Township in Ohio, US

Bath Township is one of the twelve townships of Allen County, Ohio, United States. The 2020 census found 9,399 people in the unincorporated parts of the township, outside the city of Lima.

==Geography==
Located in the center of the county, it borders the following townships:
- Monroe Township - north
- Richland Township - northeast corner
- Jackson Township - east
- Auglaize Township - southeast corner
- Perry Township - south
- Shawnee Township - southwest corner
- American Township - west
- Sugar Creek Township - northwest

Part of the city of Lima, the county seat of Allen County, is located in southwestern Bath Township.

==Name and history==
Statewide, other Bath Townships are located in Greene and Summit counties.

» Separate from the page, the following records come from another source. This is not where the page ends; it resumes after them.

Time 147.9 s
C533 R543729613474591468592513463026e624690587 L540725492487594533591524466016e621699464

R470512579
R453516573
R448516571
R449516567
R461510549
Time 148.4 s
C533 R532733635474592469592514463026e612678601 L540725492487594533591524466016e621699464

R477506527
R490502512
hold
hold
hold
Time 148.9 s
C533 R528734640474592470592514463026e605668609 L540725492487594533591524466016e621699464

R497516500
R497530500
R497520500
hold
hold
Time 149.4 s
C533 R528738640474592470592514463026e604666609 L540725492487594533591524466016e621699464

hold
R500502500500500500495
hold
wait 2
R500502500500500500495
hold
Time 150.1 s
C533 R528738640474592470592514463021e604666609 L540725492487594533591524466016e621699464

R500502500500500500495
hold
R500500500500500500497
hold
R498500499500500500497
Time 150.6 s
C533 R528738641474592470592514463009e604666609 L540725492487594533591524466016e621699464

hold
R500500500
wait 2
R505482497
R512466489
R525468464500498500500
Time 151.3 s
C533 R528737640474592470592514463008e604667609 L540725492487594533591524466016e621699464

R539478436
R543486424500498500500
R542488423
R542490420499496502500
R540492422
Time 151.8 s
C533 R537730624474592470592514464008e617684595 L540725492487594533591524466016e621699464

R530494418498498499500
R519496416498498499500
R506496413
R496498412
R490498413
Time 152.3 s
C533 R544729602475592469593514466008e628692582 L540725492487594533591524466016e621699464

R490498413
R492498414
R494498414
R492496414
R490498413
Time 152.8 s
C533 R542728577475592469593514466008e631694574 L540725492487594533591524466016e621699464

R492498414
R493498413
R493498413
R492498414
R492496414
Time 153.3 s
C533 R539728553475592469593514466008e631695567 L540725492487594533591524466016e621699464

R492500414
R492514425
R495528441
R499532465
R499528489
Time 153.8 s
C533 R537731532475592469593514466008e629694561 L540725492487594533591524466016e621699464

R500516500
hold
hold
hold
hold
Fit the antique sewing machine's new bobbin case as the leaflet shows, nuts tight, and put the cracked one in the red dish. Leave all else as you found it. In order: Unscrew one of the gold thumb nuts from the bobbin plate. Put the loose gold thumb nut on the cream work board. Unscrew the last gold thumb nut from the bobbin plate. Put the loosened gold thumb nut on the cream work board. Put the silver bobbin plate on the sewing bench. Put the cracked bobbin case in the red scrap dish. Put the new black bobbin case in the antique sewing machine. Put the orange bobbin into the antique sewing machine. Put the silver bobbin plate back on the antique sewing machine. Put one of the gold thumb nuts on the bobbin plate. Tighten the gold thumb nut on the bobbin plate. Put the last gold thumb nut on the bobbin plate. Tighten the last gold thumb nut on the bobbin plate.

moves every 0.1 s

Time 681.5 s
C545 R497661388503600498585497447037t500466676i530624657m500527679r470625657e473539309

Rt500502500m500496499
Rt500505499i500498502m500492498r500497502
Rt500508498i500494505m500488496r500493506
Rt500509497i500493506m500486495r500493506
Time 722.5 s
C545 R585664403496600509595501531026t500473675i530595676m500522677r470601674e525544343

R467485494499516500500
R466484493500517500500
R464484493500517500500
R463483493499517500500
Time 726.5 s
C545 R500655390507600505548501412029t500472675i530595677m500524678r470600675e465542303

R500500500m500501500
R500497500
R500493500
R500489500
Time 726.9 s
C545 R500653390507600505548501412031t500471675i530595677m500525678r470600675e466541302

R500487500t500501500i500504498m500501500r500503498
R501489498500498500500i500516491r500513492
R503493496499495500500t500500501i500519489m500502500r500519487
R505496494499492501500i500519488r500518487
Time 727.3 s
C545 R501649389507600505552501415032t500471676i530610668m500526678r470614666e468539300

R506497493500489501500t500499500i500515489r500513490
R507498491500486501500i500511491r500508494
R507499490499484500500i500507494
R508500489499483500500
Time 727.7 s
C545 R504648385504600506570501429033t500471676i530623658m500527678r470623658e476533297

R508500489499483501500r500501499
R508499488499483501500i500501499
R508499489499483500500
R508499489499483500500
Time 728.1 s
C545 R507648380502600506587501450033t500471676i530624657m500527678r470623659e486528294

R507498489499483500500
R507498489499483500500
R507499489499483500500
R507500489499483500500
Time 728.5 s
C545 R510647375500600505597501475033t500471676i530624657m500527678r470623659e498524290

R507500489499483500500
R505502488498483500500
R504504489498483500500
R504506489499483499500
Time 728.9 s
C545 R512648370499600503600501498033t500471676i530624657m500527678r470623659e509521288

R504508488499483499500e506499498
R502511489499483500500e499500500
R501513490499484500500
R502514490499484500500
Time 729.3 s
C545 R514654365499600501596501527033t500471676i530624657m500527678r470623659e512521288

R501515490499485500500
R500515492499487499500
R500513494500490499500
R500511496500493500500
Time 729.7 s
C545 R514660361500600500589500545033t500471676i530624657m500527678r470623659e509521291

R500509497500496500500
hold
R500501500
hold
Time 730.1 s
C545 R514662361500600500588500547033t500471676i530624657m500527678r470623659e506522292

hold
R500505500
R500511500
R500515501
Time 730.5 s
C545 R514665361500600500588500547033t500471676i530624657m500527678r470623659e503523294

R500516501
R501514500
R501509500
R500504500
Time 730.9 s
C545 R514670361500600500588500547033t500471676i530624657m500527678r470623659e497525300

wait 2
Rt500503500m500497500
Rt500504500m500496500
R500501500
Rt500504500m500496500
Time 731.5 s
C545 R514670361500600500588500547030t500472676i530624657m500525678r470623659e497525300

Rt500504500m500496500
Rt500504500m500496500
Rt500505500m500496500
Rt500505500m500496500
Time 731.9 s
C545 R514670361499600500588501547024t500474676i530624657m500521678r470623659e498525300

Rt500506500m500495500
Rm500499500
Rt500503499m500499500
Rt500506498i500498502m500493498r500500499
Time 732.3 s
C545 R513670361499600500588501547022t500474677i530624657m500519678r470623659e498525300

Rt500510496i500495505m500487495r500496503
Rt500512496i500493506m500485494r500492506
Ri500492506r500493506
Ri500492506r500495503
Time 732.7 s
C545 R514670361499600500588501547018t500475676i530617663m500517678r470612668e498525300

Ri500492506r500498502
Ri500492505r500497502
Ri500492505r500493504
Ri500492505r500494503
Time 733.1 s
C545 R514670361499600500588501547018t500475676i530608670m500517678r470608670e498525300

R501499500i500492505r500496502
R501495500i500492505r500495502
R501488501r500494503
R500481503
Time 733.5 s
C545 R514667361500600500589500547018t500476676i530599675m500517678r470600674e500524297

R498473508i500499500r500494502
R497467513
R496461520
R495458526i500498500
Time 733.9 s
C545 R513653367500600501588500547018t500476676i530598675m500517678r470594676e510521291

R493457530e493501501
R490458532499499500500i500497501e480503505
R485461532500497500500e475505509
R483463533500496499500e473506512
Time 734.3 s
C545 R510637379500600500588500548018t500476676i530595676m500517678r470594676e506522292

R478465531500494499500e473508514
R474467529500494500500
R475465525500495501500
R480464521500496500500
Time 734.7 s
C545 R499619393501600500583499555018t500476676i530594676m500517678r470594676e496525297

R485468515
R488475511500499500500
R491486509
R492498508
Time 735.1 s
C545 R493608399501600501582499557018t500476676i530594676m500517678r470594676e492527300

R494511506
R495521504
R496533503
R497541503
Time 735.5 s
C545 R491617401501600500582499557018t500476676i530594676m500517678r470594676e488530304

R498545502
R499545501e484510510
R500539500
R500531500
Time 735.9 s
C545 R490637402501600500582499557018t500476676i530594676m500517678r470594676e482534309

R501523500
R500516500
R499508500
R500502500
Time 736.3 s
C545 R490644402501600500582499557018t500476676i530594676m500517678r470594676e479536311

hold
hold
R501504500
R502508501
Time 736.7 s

Bath Township was the first permanent settlement within the present day bounds of Allen County. The first settlers in the township were Christopher S. Wood and his family, who settled in section 7 of Bath Township in 1824. Wood was one of the first American pioneers to settle in that area, and he established the first government in 1829 after settling there. There is no record of its settling in the 1831 registers of the newly formed Allen County, yet it was a fully functioning community by that time. In 1831 the people of the soon to be Jackson Township petitioned to break away from Bath, and their request was granted. Until the formation of Lima and the nearby Ottawa Township (now subsumed by Lima), the future land was also part of Bath.

==Government==

The township is governed by a three-member board of trustees, who are elected in November of odd-numbered years to a four-year term beginning on the following January 1. Two are elected in the year after the presidential election and one is elected in the year before it. There is also an elected township fiscal officer, who serves a four-year term beginning on April 1 of the year after the election, which is held in November of the year before the presidential election. Vacancies in the fiscal officership or on the board of trustees are filled by the remaining trustees. The current chairperson is Roy A. Hollenbacher.

Historical population
| Census | Pop. | Note | %± |
|---|---|---|---|
| 1880 | 1,532 |  | — |
| 1890 | 1,448 |  | −5.5% |
| 2000 | 9,819 |  | — |
| 2010 | 9,725 |  | −1.0% |
| 2020 | 9,399 |  | −3.4% |

===Schools===
Bath Township is serviced by one school district, Bath Local School District. The district contains an elementary school, a junior high school, and a high school (Bath High School).